Payroll taxes are Social Security's most important funding source, as they provide the bulk of the money the entitlement program receives. Virtually all workers pay Social Security taxes in the United States, and the amount you pay directly determines the amount of benefits you receive in your later years.
So exactly how much will you pay in taxes next year to fund Social Security? The amount depends upon your income -- but, surprisingly, there's a maximum limit.
That maximum is going up in 2021, but the tax increase won't affect the majority of Americans. Here's what you need to know about the highest possible amount of Social Security tax that could be collected next year -- and about why the change to the tax limit probably won't affect you.
This is the maximum Social Security tax you could pay next year
For 2021, the maximum Social Security tax you could owe is $8,853.60 for those who earn W-2 income from an employer. For self-employed workers who pay both their own portion of the tax and the employer's portion, the maximum Social Security tax bill is $17,707.20. This is up from $8,537.40, which was the maximum Social Security tax in 2020 for those who earn W-2 income.
The vast majority of Americans won't owe anywhere near that much money, though. In order to pay the maximum $8,853.60 in 2021, you'd need to earn $142,800 or more. You'll pay this amount no matter how much over this limit you earn, even if your annual income adds up to millions of dollars. And if you earn less than this amount, you'll pay 6.2% of your earnings, or 12.4% if you're self-employed.

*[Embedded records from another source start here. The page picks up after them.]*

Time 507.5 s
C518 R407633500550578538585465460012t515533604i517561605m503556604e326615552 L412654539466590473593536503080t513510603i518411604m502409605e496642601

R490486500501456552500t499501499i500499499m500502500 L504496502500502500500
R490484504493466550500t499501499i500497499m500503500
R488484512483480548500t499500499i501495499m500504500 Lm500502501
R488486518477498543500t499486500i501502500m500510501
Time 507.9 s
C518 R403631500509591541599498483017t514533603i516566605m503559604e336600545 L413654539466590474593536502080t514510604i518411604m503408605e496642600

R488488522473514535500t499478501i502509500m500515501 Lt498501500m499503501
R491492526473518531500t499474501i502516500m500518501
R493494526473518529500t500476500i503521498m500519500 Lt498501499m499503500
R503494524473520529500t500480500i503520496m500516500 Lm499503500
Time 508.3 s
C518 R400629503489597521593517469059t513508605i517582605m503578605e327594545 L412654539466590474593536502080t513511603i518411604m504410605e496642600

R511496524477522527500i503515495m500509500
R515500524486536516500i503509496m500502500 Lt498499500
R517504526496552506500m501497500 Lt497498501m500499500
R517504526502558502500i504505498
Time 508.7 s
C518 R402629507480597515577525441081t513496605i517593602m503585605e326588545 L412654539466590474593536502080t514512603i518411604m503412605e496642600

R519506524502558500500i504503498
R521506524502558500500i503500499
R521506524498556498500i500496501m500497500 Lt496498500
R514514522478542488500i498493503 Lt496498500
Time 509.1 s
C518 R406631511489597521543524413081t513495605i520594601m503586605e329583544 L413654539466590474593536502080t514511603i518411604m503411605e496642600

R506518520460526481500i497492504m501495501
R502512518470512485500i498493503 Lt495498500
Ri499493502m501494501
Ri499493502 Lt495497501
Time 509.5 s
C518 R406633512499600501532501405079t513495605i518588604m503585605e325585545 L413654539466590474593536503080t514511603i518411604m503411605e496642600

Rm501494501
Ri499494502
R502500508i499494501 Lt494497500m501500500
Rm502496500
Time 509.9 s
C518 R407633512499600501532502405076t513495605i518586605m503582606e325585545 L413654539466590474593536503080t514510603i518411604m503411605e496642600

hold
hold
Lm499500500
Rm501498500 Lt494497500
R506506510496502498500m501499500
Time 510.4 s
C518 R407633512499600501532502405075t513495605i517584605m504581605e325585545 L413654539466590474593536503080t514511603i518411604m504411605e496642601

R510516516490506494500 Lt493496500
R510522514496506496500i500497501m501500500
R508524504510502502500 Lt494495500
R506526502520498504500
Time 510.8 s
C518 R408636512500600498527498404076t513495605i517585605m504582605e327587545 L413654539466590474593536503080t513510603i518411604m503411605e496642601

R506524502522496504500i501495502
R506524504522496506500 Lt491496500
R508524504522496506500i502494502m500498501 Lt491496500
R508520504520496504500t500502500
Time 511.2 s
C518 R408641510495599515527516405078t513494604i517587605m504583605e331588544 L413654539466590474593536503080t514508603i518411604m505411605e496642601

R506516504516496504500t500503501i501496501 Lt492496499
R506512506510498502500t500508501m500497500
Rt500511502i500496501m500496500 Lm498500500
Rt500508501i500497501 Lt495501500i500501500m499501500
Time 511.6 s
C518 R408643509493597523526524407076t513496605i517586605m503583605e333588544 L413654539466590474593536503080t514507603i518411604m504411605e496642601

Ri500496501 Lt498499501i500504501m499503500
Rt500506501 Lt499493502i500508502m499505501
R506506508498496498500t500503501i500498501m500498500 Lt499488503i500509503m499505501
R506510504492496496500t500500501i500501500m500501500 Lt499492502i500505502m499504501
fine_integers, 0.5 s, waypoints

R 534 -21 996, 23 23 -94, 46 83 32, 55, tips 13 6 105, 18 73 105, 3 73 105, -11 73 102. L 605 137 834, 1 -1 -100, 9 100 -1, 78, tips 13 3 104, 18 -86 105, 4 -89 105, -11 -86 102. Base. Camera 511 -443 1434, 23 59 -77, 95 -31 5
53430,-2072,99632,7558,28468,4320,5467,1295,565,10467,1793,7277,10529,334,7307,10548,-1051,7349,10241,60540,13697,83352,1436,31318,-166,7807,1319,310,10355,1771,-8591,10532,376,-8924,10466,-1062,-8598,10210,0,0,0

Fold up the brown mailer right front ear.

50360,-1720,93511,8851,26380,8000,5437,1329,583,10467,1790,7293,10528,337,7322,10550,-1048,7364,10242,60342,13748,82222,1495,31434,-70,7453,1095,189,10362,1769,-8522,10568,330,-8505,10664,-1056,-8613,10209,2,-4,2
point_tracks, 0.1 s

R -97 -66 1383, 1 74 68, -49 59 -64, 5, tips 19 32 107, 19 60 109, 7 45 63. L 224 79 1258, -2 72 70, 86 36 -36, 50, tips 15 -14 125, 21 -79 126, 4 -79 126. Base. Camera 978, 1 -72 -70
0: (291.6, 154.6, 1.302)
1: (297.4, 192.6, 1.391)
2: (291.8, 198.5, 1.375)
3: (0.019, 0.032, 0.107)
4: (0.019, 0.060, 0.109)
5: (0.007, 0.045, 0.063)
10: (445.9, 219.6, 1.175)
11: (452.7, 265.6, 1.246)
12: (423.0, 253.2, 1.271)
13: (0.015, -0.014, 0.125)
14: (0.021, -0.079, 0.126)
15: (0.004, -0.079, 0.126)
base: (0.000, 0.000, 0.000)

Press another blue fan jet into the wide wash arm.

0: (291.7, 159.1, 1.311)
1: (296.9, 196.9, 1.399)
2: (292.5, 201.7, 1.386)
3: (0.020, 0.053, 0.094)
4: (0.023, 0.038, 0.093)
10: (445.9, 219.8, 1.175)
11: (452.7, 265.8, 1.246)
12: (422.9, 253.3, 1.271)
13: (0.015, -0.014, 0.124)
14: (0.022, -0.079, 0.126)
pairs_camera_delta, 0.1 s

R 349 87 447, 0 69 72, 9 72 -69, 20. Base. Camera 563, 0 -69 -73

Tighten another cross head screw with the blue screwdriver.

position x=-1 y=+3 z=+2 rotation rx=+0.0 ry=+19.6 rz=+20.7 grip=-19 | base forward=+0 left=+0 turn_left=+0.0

Why is there a maximum Social Security tax?
The maximum Social Security tax limit exists because of the "wage base limit." This annual limit both caps the amount of taxes workers owe and the amount of their wages that count toward determining the size of their Social Security checks.
The Social Security benefits formula takes into account average wages in your 35 highest-earning years when determining the amount of benefits to pay you. Since Social Security is supposed to be an earned benefit, with workers getting back retirement income based on the amount they pay in, the wage base limit caps the amount people pay, so those with millions in annual wages don't end up with huge monthly checks totaling tens of thousands of dollars per month. Instead, people pay in up to the wage base limit, and they get credit only for that amount when their benefits are determined.
There have been proposals to change that, including by President-elect Joe Biden. But doing so would alter the fundamental structure of the program and so is likely to be a hard sell. Unless or until Congress signs a law lifting the wage cap, there will be a maximum Social Security tax determined by the annual wage base limit.
Because the limit is changing for 2021, the maximum Social Security tax is going up. In 2020, the wage cap was $137,700. Since Social Security payroll taxes are set at 6.2% of income (with employers also paying 6.2%), that created a maximum tax of $8,853.60 in 2020, or double that amount for the self-employed who pay both their own taxes and their employer taxes. In 2021, the wage base limit is going up to $142,800, which results in the new limit of $8,853.60, or $17,707.20 for the self-employed.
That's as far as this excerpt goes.